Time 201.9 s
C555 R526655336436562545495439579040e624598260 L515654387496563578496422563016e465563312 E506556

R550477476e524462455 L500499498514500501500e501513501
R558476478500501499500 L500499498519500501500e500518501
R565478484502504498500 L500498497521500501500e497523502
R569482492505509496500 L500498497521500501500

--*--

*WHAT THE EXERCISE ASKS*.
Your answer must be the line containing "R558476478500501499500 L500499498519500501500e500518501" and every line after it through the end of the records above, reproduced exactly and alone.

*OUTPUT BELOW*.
R558476478500501499500 L500499498519500501500e500518501
R565478484502504498500 L500498497521500501500e497523502
R569482492505509496500 L500498497521500501500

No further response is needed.